Lake temperature predictions
We used the measured and predicted air temperature in our models of lake temperature to predict daily lake surface temperature during past, current, and future periods for each of the 27 lakes, the slopes at all lakes are significant at α = 0.05 (Fig 1B). The current (2004–2014) MAT among lakes of 3.9°C (range 2.2–6.4) increased to 5.5°C (3.4–7.9) by the 2080s. On average, MAT increased 0.25°C ·decade-1from 1986 through 2085 resulting in a 41% mean increase over current conditions by the 2080s (Table 1). In contrast, the magnitude of change in MST was roughly double that predicted for MAT. The current MST of 9.8°C (5.9–13.7) increased to 12.7°C (8.3–16.8) by the 2080s, a 30% mean increase, resulting in an overall rate of increase of 0.47°C ·decade-1 (Table 1). Large increases in IFD are also predicted. The current mean IFD of 128 days (86–184) increased to 165 days (131–217) IFD by the 2080s. The mean overall rate of change for IFD was 5.9 days ·decade-1, resulting in 37 more days without ice cover by the 2080s compared to current conditions (2004–2014), a 29% increase (Table 1; Fig 2). Finally, the thermal suitability of SRM lakes for native fishes also changed. The current M30AT for these lakes is 12.1°C on average (7.8–15.8; S1 Table), whereas the mean M30AT predicted for the 2080s is 15.0°C, an increase of 2.9°C or 24% from current conditions (Table 1).
Table 1. Trends in thermal conditions for southern Rocky Mountain lakes.

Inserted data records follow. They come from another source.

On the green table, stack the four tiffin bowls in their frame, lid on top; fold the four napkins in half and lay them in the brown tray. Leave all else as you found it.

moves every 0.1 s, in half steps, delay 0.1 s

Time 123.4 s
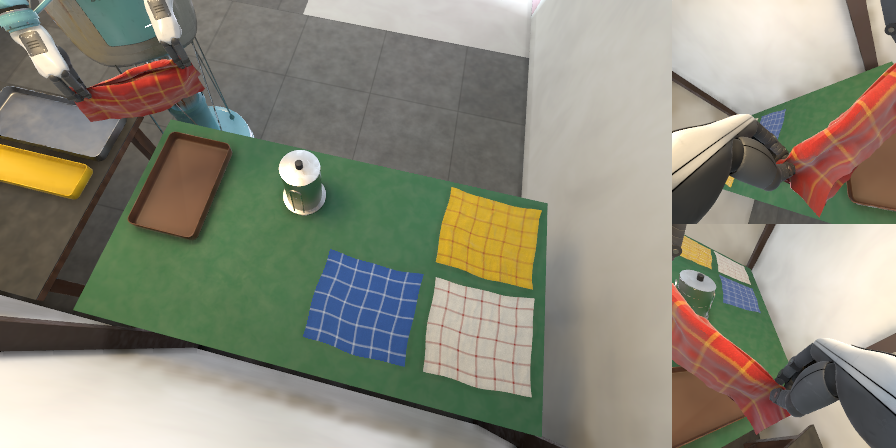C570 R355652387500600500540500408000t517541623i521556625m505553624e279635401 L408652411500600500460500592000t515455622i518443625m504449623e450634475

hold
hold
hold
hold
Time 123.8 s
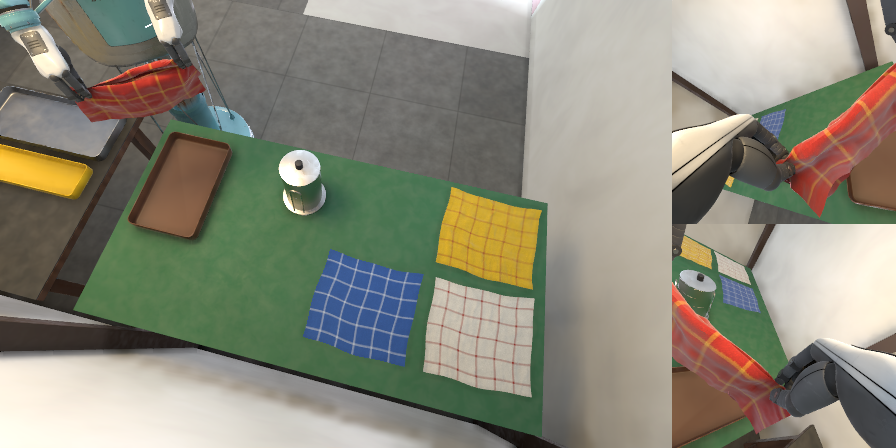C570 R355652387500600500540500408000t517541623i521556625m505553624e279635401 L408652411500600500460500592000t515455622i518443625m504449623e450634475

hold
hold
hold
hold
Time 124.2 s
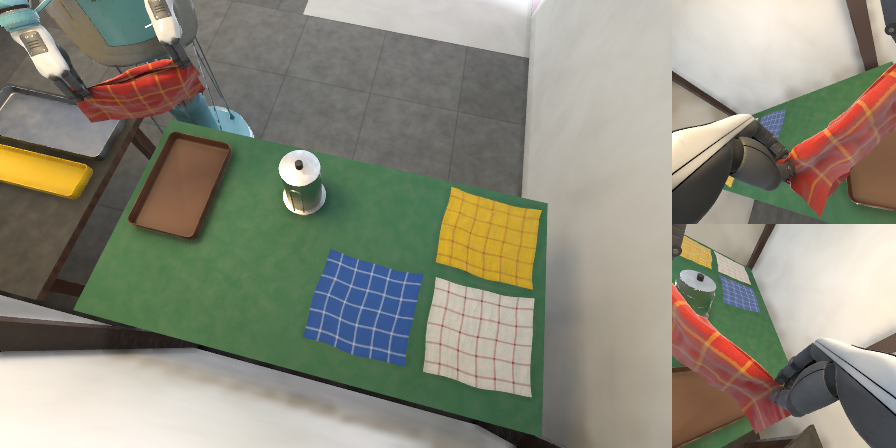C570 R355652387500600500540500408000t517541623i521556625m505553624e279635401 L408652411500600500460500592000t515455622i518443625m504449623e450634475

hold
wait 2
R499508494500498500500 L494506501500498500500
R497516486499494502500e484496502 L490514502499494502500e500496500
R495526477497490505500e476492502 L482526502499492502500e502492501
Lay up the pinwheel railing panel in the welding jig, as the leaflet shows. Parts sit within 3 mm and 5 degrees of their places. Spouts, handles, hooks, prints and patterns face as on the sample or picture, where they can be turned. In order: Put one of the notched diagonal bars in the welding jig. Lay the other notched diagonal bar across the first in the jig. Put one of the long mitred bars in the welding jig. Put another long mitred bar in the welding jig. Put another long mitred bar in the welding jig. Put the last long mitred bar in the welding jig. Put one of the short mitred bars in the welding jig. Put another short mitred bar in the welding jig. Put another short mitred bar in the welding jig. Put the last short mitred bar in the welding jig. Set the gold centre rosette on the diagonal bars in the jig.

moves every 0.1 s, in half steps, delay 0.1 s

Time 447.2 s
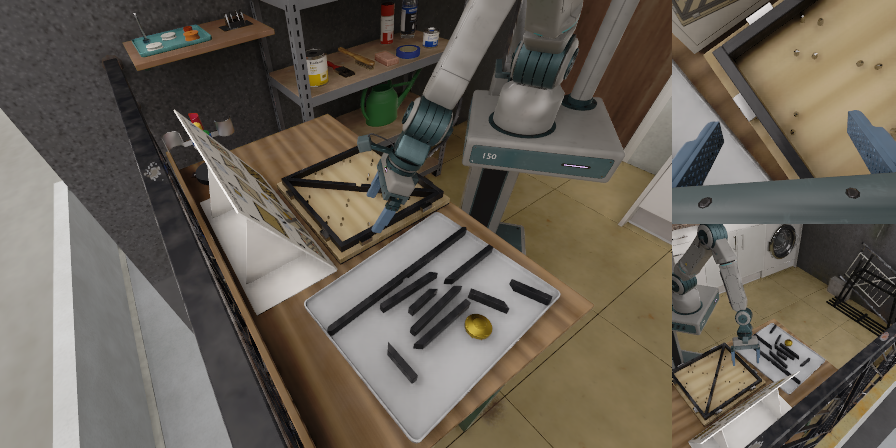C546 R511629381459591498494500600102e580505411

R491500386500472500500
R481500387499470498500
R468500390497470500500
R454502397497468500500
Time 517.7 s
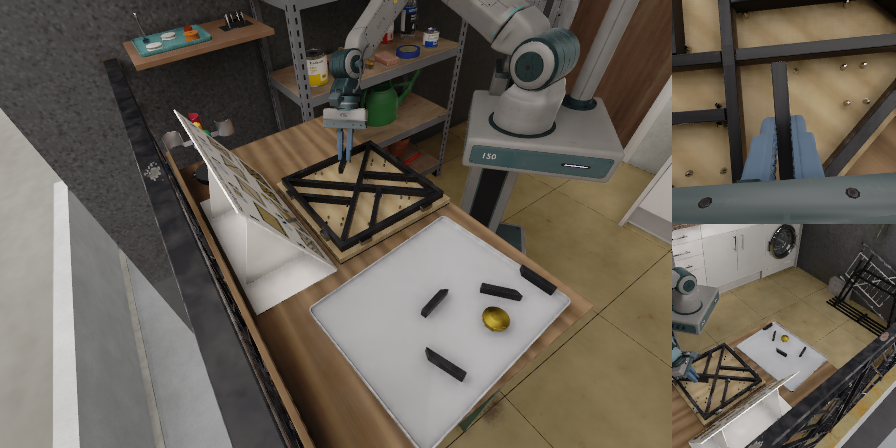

Predicted change in lake surface temperature metrics for 27 southern Rocky Mountain lakes. Metrics were calculated using the lake-specific non-linear models of daily mean lake surface temperature, mean weekly air temperatures form SNOTEL sites, and future mean weekly air temperature predicted from climate models [41]. Rates of change ·decade-1 were calculated by linear regression using annual measures of each metric as a function of year. Upper and lower bounds of these predictions from our uncertainty analysis are shown in parentheses.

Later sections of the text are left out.